Si l’ACIREPh regrette que le ton polémique du communiqué ait paru inutilement polémique, elle maintient le fond de ses analyses. En particulier, l’ACIREPh considère que l’interprétation qu’une commission au moins a adoptée s’éloigne significativement du cadre national de l’épreuve. Une interprétation ne saurait être acceptable si elle contredit la lettre du texte interprété. En particulier, le document de cadrage national dont disposaient les candidats pour se préparer insiste sur l’importance de fournir des « pistes de solutions » et une « proposition d’action » pour chacune des mises en situation (https://www.devenirenseignant.gouv.fr/cid159421/epreuve-entretien-avec-jury.html). Or il semble bien que des candidats évoquant de telles propositions aient été interrompus et orientés vers des réflexions exclusivement philosophiques. L’ACIREPh a aussi tenu à indiquer que les analyses produites dans le communiqué, loin d’être la conséquence d’une présomption a priori, s’appuyaient sur un certain nombre de témoignages recueillis auprès de candidates et de candidats ayant passé l’épreuve. Elle a aussi reconnu que l’exemple figurant dans le communiqué ne renvoyait pas à un exemple réel mais avait été forgé en s’appuyant sur les témoignages recueillis - cela parce que les candidates et les candidats ont expressément insisté pour qu’ils ne soient pas reconnaissables. En tout état de cause, bien des candidats n’étaient pas au courant de l’existence de ce document précisant l’interprétation de l’épreuve par le jury, document qu’il n’est pas aisé de trouver en ligne d’ailleurs. 

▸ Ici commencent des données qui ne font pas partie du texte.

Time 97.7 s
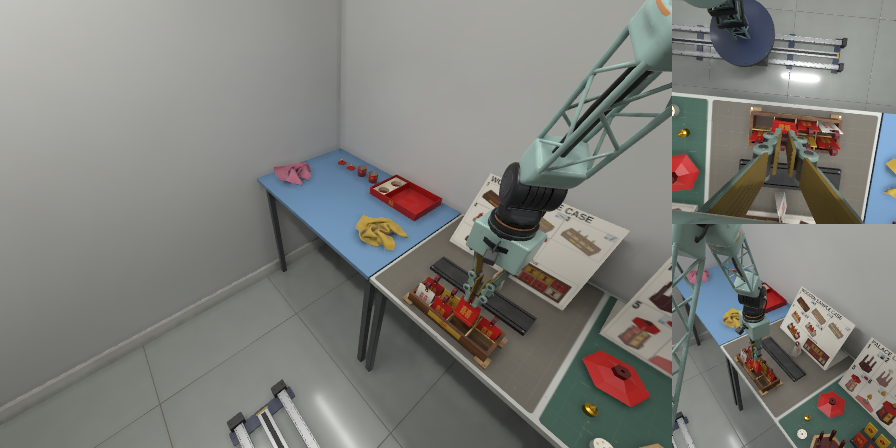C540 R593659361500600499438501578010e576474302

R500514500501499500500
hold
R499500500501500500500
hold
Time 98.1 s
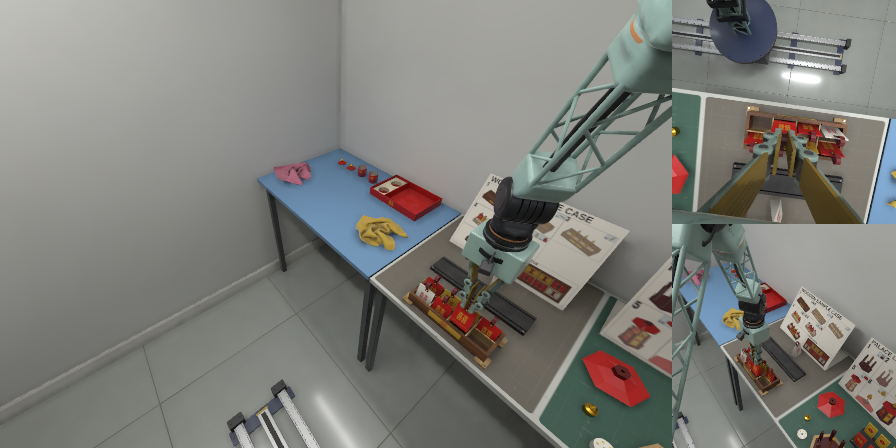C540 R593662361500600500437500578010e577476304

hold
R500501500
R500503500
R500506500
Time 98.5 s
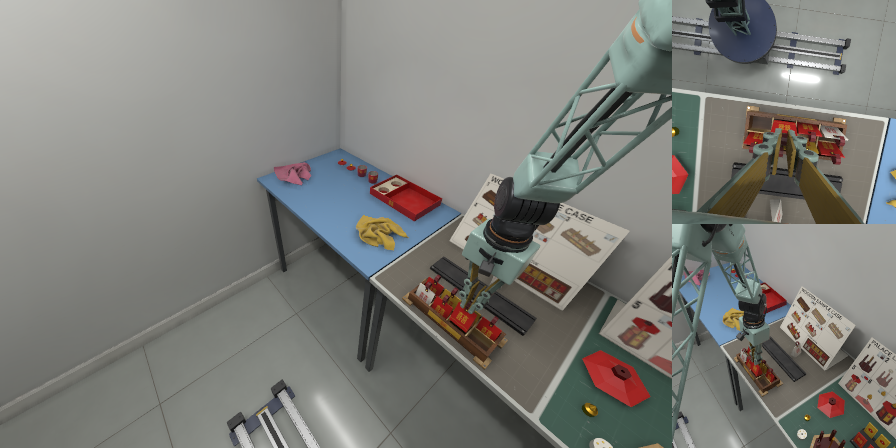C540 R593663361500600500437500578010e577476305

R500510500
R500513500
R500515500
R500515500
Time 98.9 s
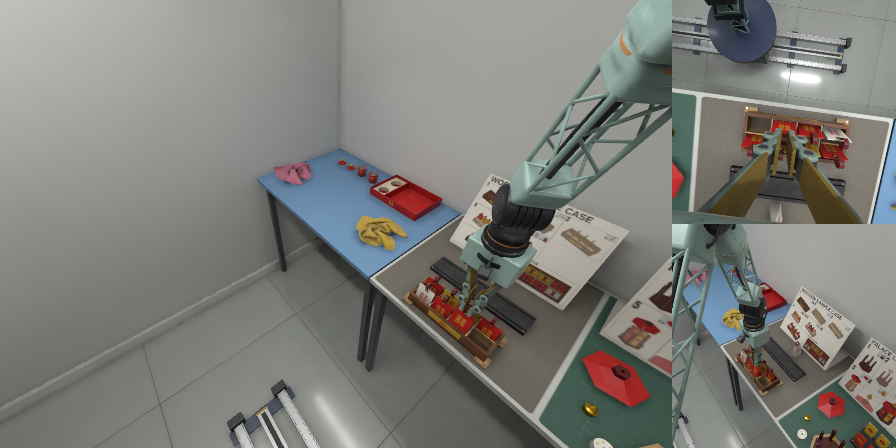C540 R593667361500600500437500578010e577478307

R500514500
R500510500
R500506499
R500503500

De son côté, l’inspection générale a rappelé que les attendus de l’épreuve nouvelle doivent s’entendre de manière non tronquée : le candidat doit certes « formuler une proposition d’action de nature à répondre au problème qu’il a identifié », mais il est avant tout, et dans un cadre que chaque jury disciplinaire doit décliner à sa manière, « invité à mobiliser sa réflexion et ses connaissances afin de… ». L’ACIREPh convient de ce principe général mais considère, sur la base des témoignages qu’elle a reçus, qu’une certaine manière de conduire l’entretien risque justement d’aboutir à une interprétation tronquée des attendus de l’épreuve. Monsieur Paul Mathias fait part de son souhait que l’ACIREPh communique à la présidente du jury ainsi qu’au doyen Burbage et à lui-même certains éléments des témoignages recueillis afin de remédier, à l’avenir, à des dysfonctionnements éventuels du jury. Il a aussi indiqué que le rapport du jury reviendra précisément sur l’ensemble de ces éléments. L’ACIREPh s’est engagée sur ce principe sous condition d’accord des personnes ayant accepté de lui fournir ces témoignages.

Sur ce point, les désaccords entre l’ACIREPh et l’inspection générale restent importants mais l’ACIREPh espère qu’un certain nombre de malentendus ont été levés grâce à ces échanges.

Conclusion

L’ACIREPh se réjouit de cette audience. Elle a le sentiment que, malgré des désaccords subsistants, les échanges ont été constructifs. L’ACIREPh regrette qu’un certain nombre de malentendus se soient installés entre l’inspection générale et elle. Elle espère que d’autres échanges permettront de poursuivre le travail amorcé lors de cette audience, notamment s’agissant des perspectives de détermination des attendus des épreuves. Elle maintient évidemment son engagement historique en faveur d’une refonte ambitieuse des programmes et des épreuves, perspectives écartées par l’inspection générale. Mais elle se réjouit que les échanges sur ces questions aient été francs et constructifs et que des perspectives d’amélioration soient considérées avec intérêt.